The central bank asked lenders in July to maintain a ratio of lending out at least 60% of deposits by September or face a higher cash reserve levy, part of measures aimed at getting credit flowing in Africa’s biggest economy.

The cash reserve requirement in Nigeria is 22.5%. However, the regulator has said that banks which fail to meet its new minimum loan requirement will face a higher cash reserve equal to 50% of the lending shortfall.

The funds will go into (the cash reserve requirement) and will not be available to (banks).

Central bank spokesman Isaac Okoroafor confirmed the levy on Thursday and said: “The funds will go into (the cash reserve requirement) and will not be available to (banks).”

The central bank has been seeking to boost credit to businesses and consumers after a recent recession in Nigeria, but lending has yet to pick up. With growth slow, banks prefer to park cash in risk-free government securities rather than lend to companies and consumers.

Economic growth

Nigeria’s economy is expected to pick up in 2019 with gross domestic product expanding close to 3%, up from 1.9% last year, according to the central bank.

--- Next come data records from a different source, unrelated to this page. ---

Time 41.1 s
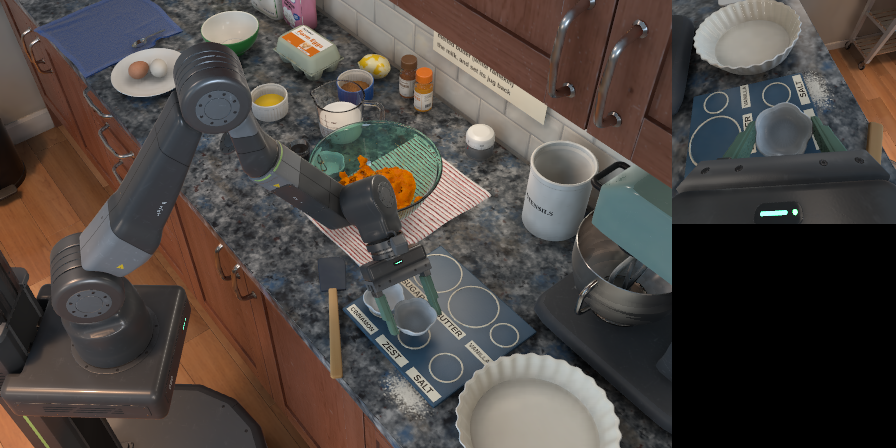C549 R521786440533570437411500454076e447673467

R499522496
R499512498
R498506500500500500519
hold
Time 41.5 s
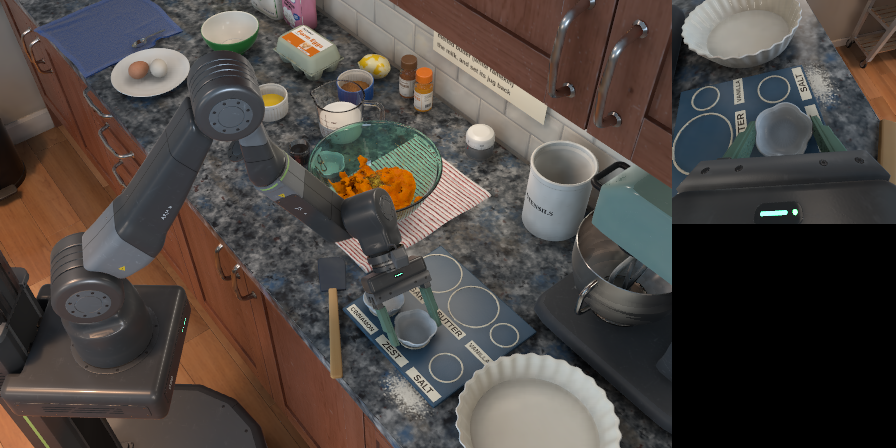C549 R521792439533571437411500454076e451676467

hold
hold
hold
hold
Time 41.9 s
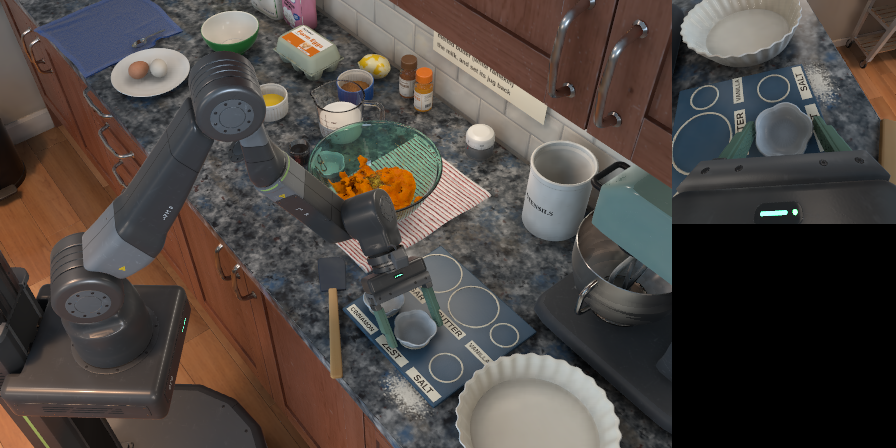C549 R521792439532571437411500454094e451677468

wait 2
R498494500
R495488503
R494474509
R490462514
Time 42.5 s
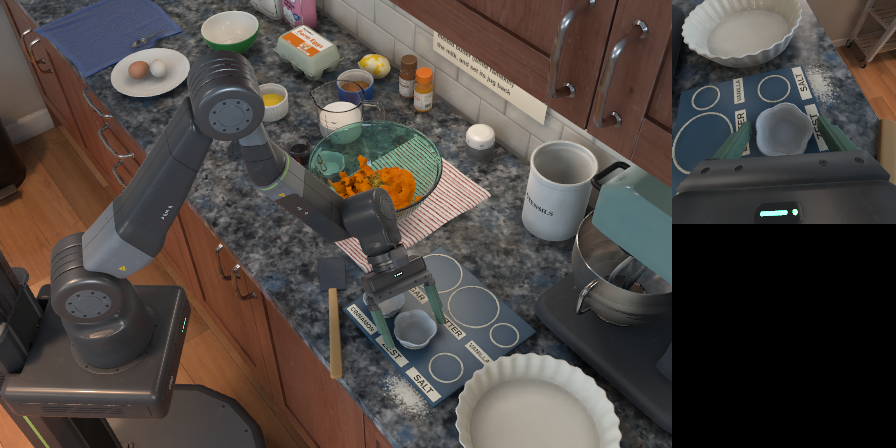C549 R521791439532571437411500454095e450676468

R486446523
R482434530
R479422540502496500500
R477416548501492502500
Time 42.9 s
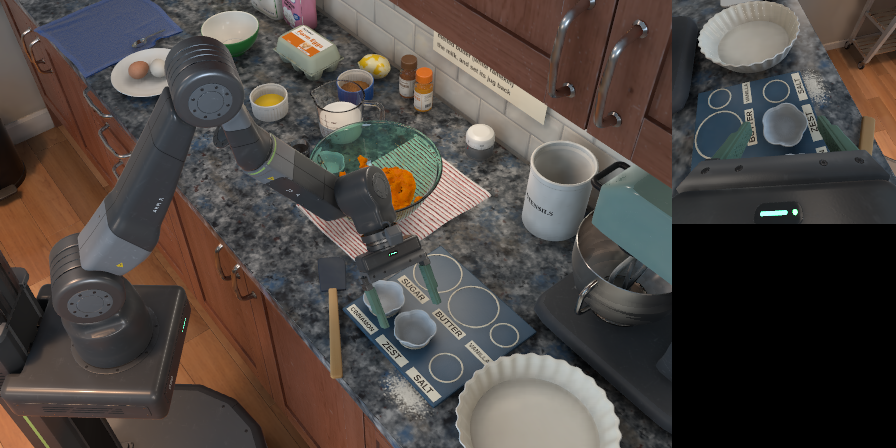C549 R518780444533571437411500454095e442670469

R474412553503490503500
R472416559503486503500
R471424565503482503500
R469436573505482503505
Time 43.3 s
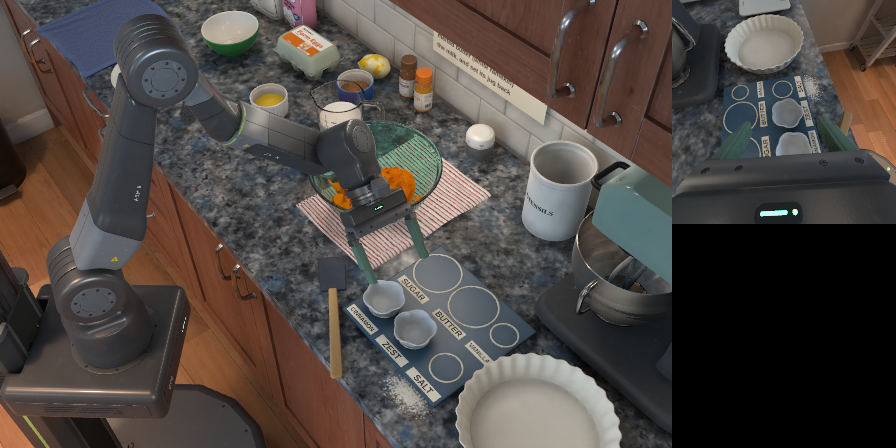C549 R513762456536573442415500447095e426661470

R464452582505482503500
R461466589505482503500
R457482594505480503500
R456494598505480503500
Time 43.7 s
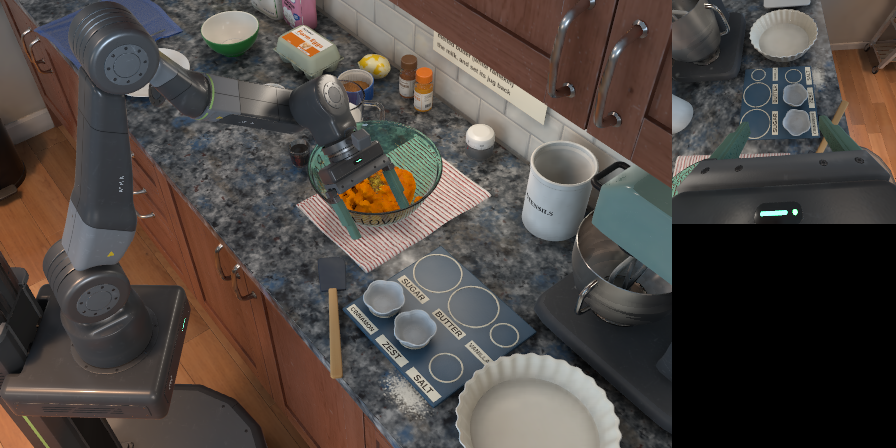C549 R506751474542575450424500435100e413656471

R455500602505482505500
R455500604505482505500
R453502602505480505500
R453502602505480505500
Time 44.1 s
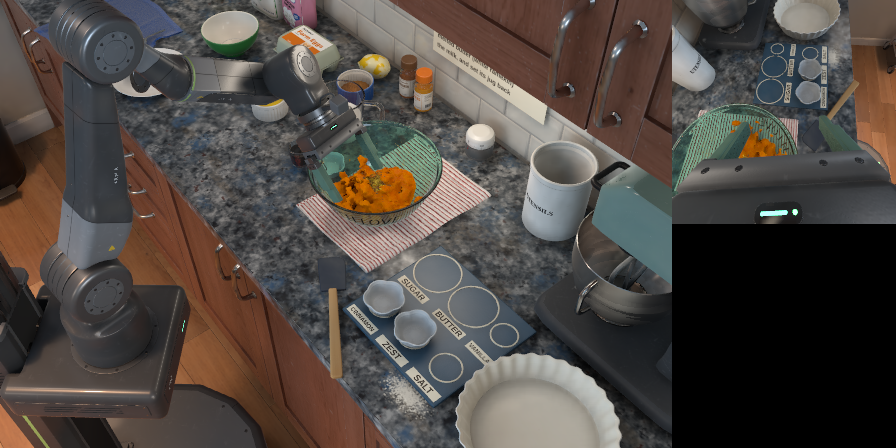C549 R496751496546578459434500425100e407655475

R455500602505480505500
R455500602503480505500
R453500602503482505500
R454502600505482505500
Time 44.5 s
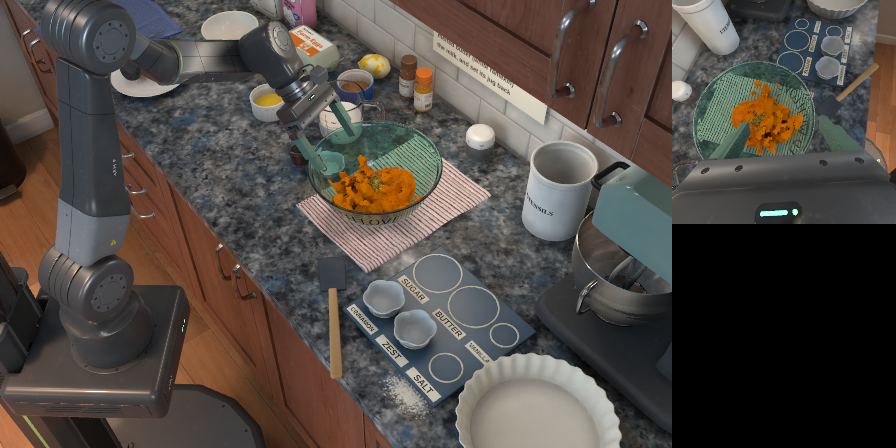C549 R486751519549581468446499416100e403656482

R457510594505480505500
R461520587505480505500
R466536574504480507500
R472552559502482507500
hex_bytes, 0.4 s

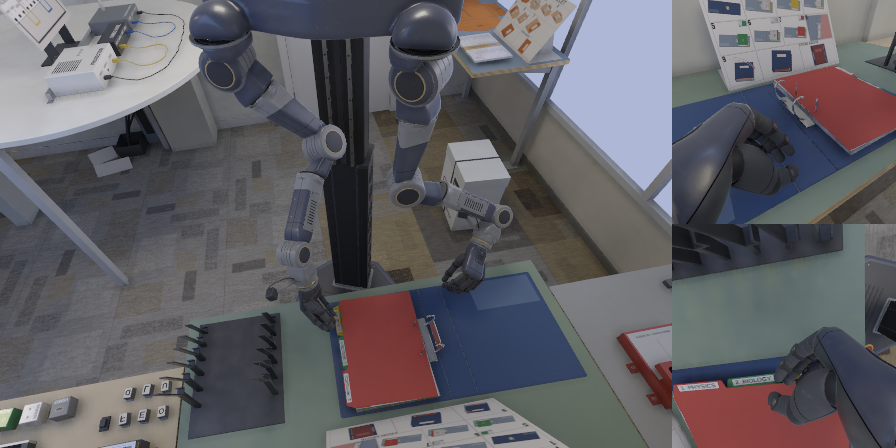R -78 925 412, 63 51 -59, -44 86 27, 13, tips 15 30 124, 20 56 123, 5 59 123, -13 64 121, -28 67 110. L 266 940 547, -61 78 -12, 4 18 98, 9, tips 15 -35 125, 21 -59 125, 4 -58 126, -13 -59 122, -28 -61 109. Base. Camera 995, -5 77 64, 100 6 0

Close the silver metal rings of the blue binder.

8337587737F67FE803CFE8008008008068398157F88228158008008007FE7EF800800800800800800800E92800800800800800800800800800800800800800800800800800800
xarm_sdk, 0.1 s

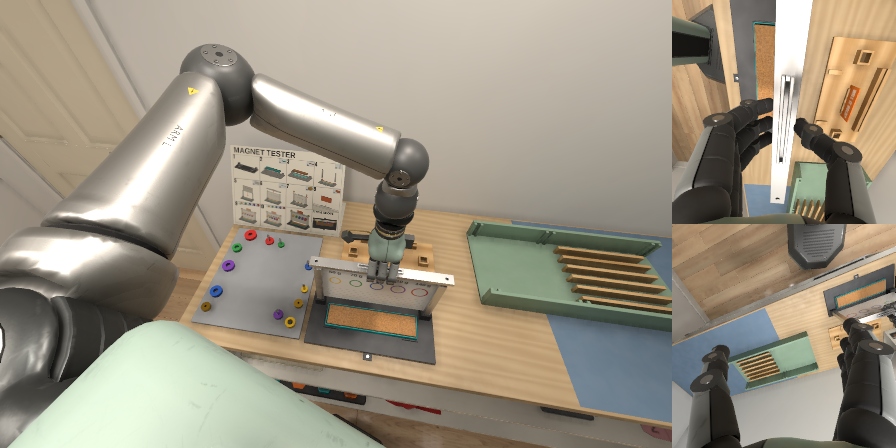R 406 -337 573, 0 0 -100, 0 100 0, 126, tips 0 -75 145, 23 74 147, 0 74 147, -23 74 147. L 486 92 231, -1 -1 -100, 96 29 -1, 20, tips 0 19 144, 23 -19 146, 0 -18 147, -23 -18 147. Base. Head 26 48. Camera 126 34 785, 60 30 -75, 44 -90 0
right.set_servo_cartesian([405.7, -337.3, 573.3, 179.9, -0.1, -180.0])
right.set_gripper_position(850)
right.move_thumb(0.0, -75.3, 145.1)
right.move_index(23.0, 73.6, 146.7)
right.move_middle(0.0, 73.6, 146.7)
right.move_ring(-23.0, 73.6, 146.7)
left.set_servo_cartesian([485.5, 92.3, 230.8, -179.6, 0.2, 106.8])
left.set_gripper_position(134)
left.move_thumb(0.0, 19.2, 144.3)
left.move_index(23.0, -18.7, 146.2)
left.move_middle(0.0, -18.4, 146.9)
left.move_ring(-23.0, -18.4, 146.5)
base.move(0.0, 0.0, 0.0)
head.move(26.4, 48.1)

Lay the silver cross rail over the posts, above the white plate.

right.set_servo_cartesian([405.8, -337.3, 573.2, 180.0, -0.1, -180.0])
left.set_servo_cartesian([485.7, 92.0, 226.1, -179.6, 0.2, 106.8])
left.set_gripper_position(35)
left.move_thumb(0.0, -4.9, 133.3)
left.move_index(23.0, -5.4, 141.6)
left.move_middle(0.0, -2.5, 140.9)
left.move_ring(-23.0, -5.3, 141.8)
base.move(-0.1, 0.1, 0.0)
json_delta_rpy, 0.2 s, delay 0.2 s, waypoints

Since the recession, lenders have done little to expand credit in Nigeria, blaming a weak economy after a 2014 oil price crash and a currency crisis that made loans go sour. Analysts fear growing credit quickly could weaken asset quality and capital buffers.

The central bank has said loans rose 5.3% in the three months to the end of September, to 16.40 trillion naira, due to the new minimum requirement, and increased the lending ratio target in what it said was a move to sustain the momentum.